'Red Oaks' Preview: Jennifer Grey Is Still Dirty Dancing

Along with Comedy Central’s Moonbeam City and ABC’s Wicked City, Amazon’s new teen comedy Red Oaks is the latest fall series to take place in the 1980s. But this series has something that those other two don’t: Jennifer Grey doing some old school dirty dancing. The former Frances “Baby” Houseman can be seen getting her groove on — in her underwear, no less — in this exclusive clip from the fourth episode of Red Oaks, which premieres on Amazon on Oct. 9. Creator Gregory Jacobs describes the semi-autobiographical series to Yahoo TV as “Caddyshack meets The Graduate,” with the Caddyshack influence coming through most strongly in the show’s setting: the titular country club. Instead of slinging golf clubs, however, the Graduate stand-in, David (Craig Roberts), wields a mean racket as a tennis instructor.

“Tennis instructor” was Jacobs’s summer job when he was an aimless college student during the ‘80s. “Traditionally, coming of age stories are about high school kids, but for me in particular, my early 20s was an intriguing time. I felt I was getting tugged in a lot of different directions.” After years of regaling his friends with stories about his wayward youth, Jacobs was encouraged to turn that fact into fiction by his pal and collaborator, Steven Soderbergh. “Originally, I was thinking of doing it as a fun little independent movie, but while we were working on Behind the Candelabra for HBO, Steven said to me, ‘Why don’t you think about television?’”

The idea took root, and Jacobs crafted a 10-episode first season, which has been brought to life by a bevy of impressive feature film directors who also have roots in the ‘80s and ‘90s, among them, Amy Heckerling (Fast Times at Ridgemont High), Hal Hartley (Trust) and David Gordon Green (who didn’t direct his first film until 2000, but has made a series of ‘80s throwbacks like The Pineapple Express and The Sitter). “It was like a crash course in directing,” says Roberts. “Hal doesn’t say, ‘This is how you should say the line,’ but rather, ‘After you say the line, turn your head to the right.’ Whereas Amy is very clever with each line and how it can be performed. And then David is the strangest director you’ve ever worked with in your life! They all allow you the freedom to mess around and try stuff, but the writing is so good, you don’t need to.”

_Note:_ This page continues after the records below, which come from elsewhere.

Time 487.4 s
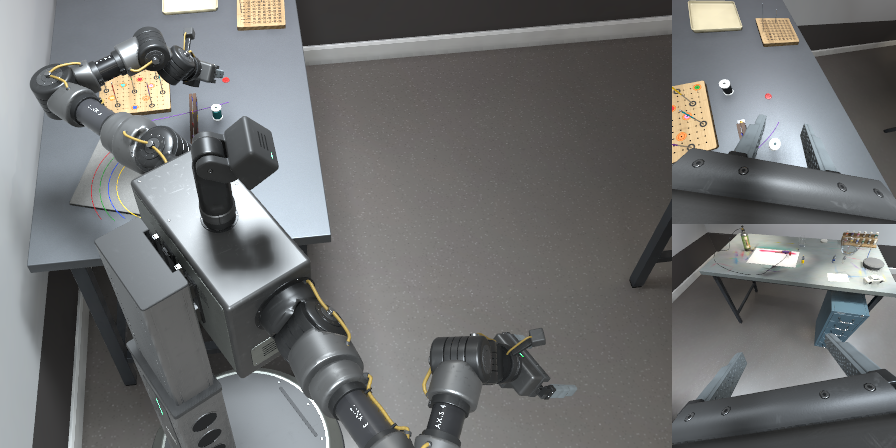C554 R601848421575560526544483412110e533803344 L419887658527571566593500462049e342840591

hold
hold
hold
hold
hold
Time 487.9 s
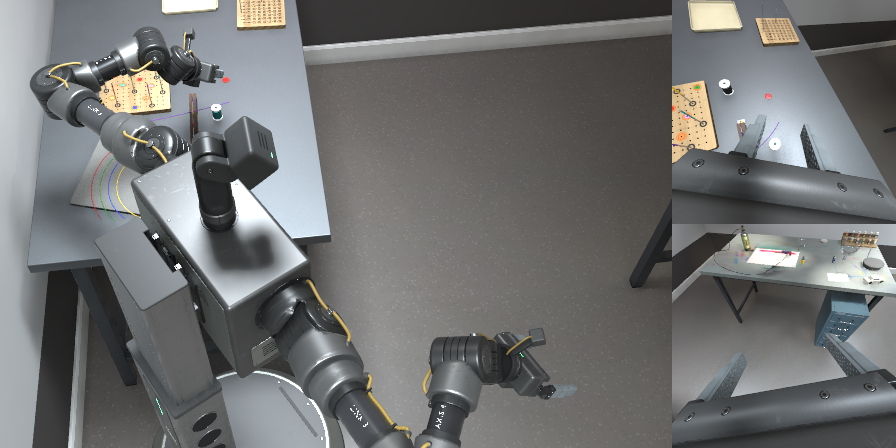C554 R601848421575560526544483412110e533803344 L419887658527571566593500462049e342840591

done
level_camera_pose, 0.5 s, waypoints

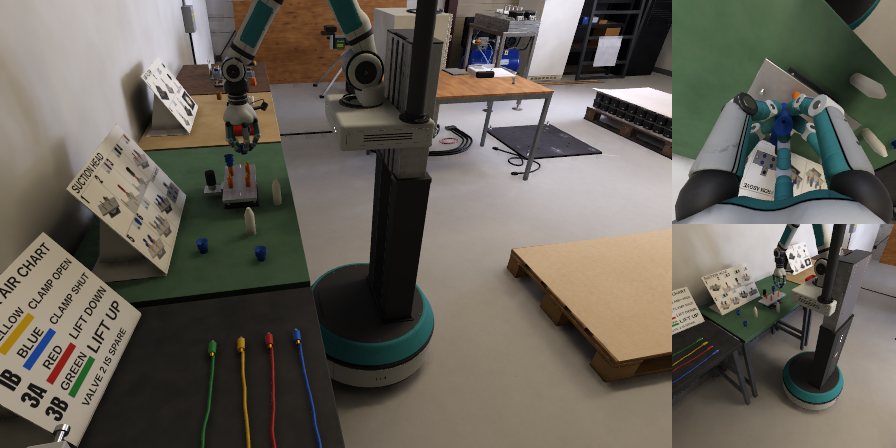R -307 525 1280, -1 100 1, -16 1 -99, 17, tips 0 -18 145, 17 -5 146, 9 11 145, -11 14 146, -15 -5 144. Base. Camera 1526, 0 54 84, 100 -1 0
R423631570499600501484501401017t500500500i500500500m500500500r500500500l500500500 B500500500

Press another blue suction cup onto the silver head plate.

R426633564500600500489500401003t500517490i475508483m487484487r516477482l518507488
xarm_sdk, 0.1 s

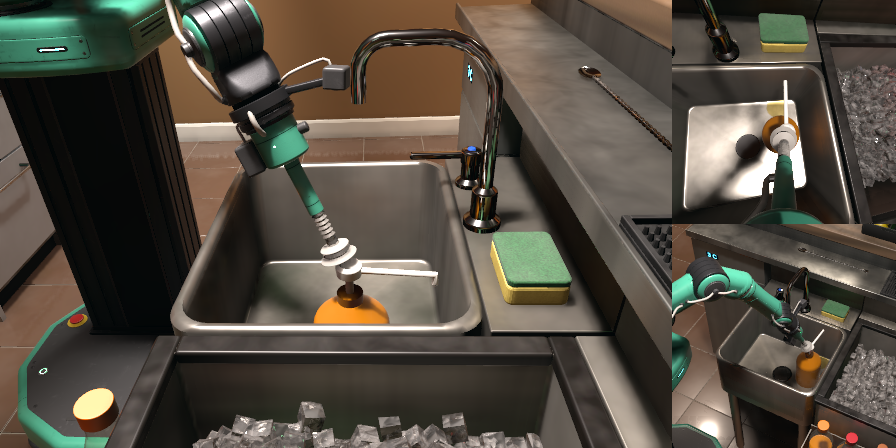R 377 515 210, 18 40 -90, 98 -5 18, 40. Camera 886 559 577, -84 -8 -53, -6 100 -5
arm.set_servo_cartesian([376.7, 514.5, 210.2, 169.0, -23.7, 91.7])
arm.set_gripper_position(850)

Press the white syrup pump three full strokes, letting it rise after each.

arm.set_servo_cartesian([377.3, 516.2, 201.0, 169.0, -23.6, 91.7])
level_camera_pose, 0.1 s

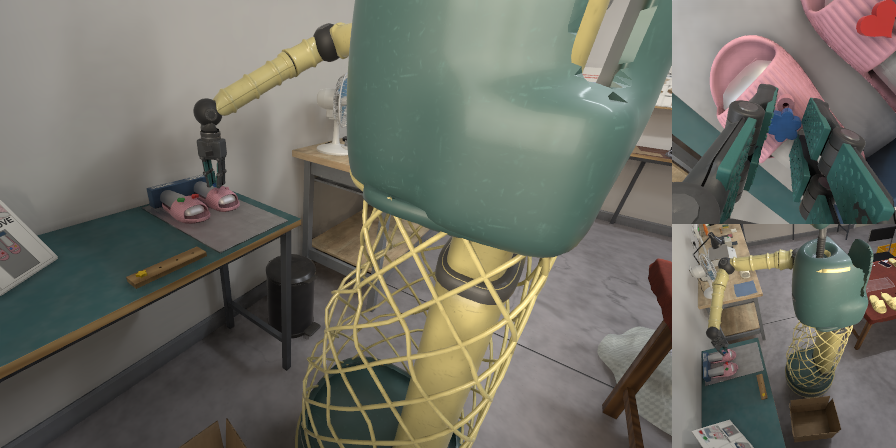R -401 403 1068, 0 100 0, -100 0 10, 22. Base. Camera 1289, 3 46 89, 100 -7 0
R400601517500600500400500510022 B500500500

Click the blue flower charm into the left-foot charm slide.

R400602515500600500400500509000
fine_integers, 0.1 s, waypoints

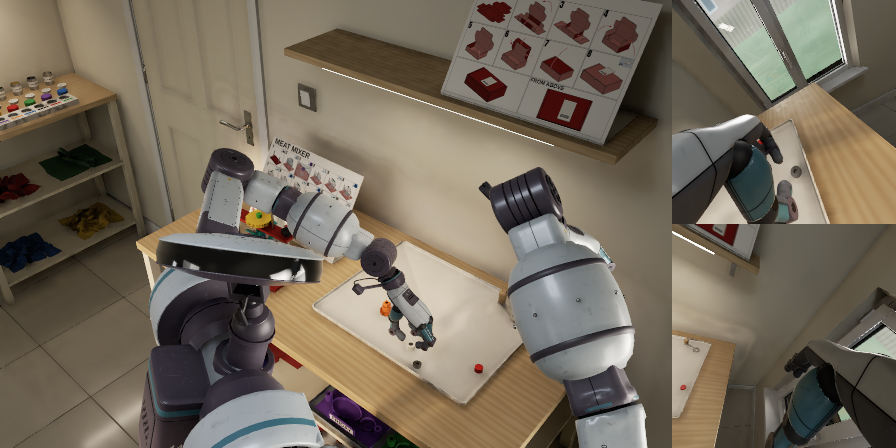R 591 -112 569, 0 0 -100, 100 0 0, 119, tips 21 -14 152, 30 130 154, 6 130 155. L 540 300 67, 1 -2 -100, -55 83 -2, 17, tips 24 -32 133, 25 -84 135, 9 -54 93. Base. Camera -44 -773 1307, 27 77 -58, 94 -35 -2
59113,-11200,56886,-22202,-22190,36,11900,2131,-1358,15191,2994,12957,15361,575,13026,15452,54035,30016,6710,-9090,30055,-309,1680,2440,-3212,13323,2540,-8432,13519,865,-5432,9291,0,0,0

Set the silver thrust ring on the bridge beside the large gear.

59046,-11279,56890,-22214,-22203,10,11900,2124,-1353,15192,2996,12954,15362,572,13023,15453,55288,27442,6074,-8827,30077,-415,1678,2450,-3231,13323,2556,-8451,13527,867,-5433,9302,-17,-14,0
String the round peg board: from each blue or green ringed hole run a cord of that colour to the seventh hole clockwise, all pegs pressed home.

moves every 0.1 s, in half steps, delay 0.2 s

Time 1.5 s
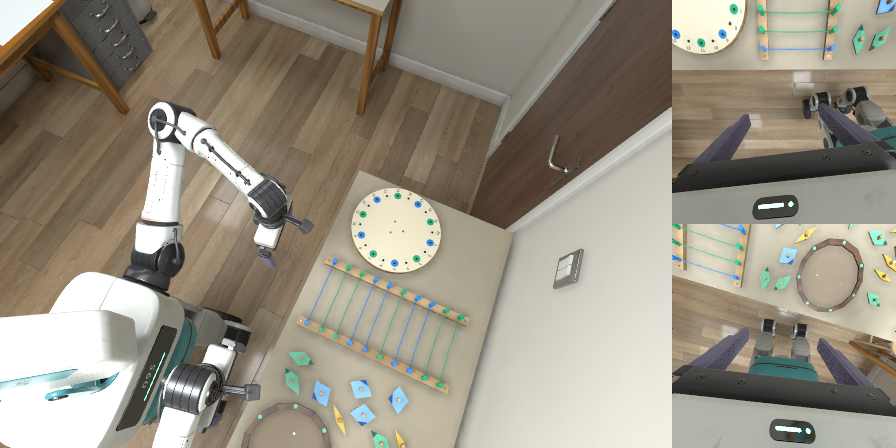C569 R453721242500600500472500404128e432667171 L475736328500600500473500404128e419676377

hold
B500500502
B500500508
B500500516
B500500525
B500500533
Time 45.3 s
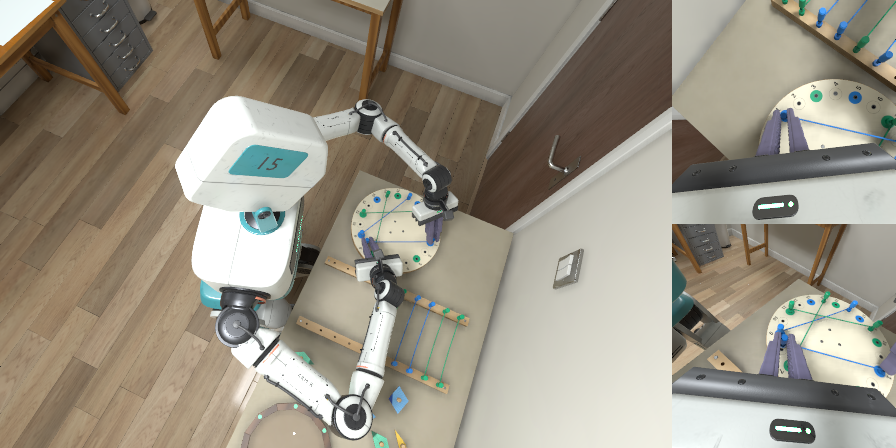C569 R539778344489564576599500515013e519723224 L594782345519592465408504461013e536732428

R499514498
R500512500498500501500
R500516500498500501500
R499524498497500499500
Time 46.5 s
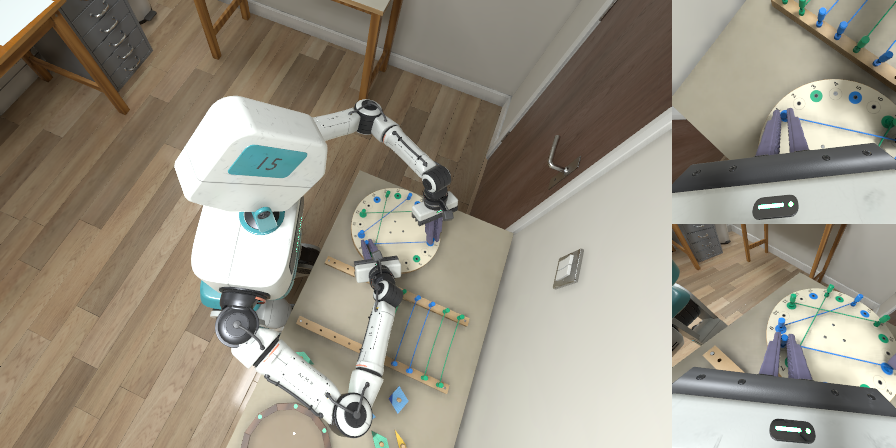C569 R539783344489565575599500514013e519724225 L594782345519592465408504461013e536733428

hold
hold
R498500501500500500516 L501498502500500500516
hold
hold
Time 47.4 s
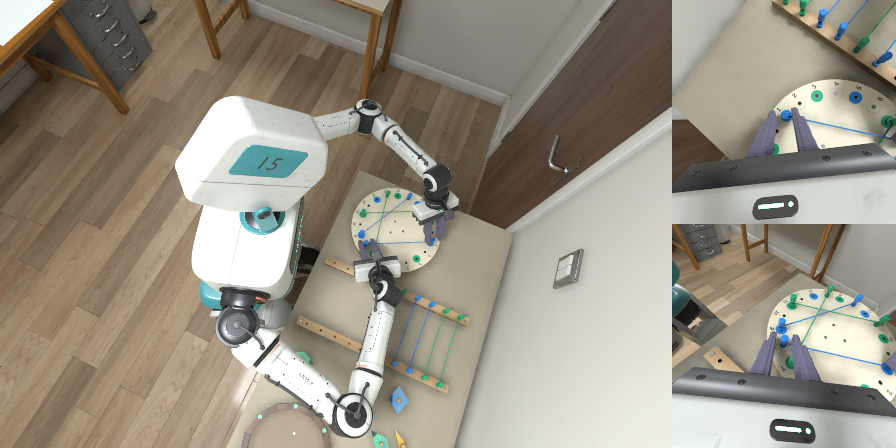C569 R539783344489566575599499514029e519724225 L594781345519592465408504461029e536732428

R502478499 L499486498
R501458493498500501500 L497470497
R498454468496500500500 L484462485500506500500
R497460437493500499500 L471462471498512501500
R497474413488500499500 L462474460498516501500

Although David is loosely modeled after Jacobs, Roberts says he wasn’t consciously imitating the Red Oaks creator. It helped that Jacobs fleshed out his alter ego’s fictional history by casting Grey and Richard Kind as his bickering parents (Kind stands in for Patrick Swayze as Grey’s dirty dancing partner in the above clip) and Paul Reiser as the country club president, who, in the pilot, plays two very intense tennis games against his younger opponent. “Craig and Paul were really playing in some cases and, in other cases, they were strategically doubled,” says Jacobs. “We didn’t want to have these longs, expensive takes of them actually playing. A little bit goes a long way.” On the other hand, it’s nice to see that, three decades after Dirty Dancing, Grey still does all her own moves.